Rob Kinnon
Rob Kinnon - Bric International - www.BuyPlaya.com
Bric International - Serving Playa del Carmen and The Riviera Maya
Rob Kinnon

Is Fractional Ownership for You?


Fractional ownership is rapidly growing as an alternative to full ownership
of vacation homes. Fractional or co-ownership homes are not a new concept.
Vacation homebuyers have, for decades, split ownership and use of second
homes to defray costs for vacation properties that are often used
infrequently. Historically, the one-quarter fractional has been the time
tested resort product and has sold successfully for many years to unrelated
parties.

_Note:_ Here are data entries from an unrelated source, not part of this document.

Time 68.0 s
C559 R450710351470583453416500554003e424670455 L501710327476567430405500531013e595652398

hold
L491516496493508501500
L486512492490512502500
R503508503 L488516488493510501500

In these developments, however, services, project amenities, and
management are often minimal, particularly at the lower and mid-range market.

Within the last few years, a new and refined variation of the fractional
vacation home has emerged. It is rapidly evolving with accelerated interest
from the market. The new fractional product is an upscale luxury home that
incorporates amenities which appeal to the affluent buyer at the highest end
of the household income scale. There are also new mid-priced fractional
products being developed that are designed and priced to appeal to upper-
income households.

High disposable income is associated with more leisure time and a preference
for luxurious surroundings. In response to a desire for more use of an
upscale vacation property than is offered by a timeshare, but without the
cost and responsibilities of a wholly-owned second home, fractional interest
in luxury condominiums are experiencing strong untapped demand.

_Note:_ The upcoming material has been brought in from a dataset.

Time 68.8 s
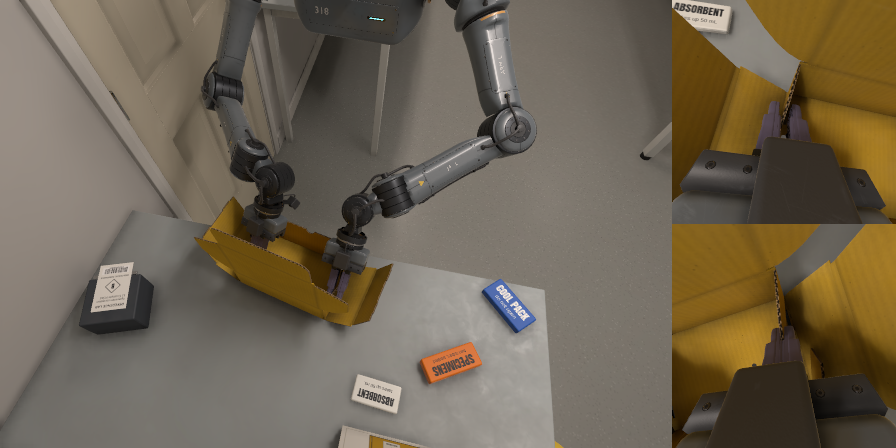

Unlike a timeshare, which is basically a long term lease that decreases in
value each year, fractional co-ownership provides the investor with a form
of title to the property. The fractional investment may be held, passed on
to family members, or sold. As with any piece of real estate, the investor
has the opportunity for equity appreciation if the value of the property
rises, as has been the case in the Mayan Riviera the last few years (30%+
annually)

The vast majority of recently completed fractional projects are located in
the Rocky Mountain ski areas, resort destinations in the USA, the Caribbean,
and Mexico. In addition to ski resorts, these destinations include golf and
beach resorts. Fractional co-ownership works best where the real estate
prices are very high.

The luxury fractional buyer can afford a wholly owned vacation home, but may
have difficulty justifying the investment due to infrequent use, The
fractional buyer wants extensive amenities (beach club, golf, barbeque area
with roof top ocean view terraces, luxury pool, Jacuzzi, laundry, parking,
and storage lockers) and hotel services (maid service, concierge, on site
management and maintenance, security) that are usually not available with
wholly owned homes or condos(Royal Oasis being the exception).
The fractional buyer is a repeat visitor to the resort area in which the
property is located, often visiting more than once a year.


It is essential that the investor understands that they are investing
in real estate, not vacation time like a time share, and receive all the
benefits of real estate ownership including rental income when they are not
enjoying any part of their fraction.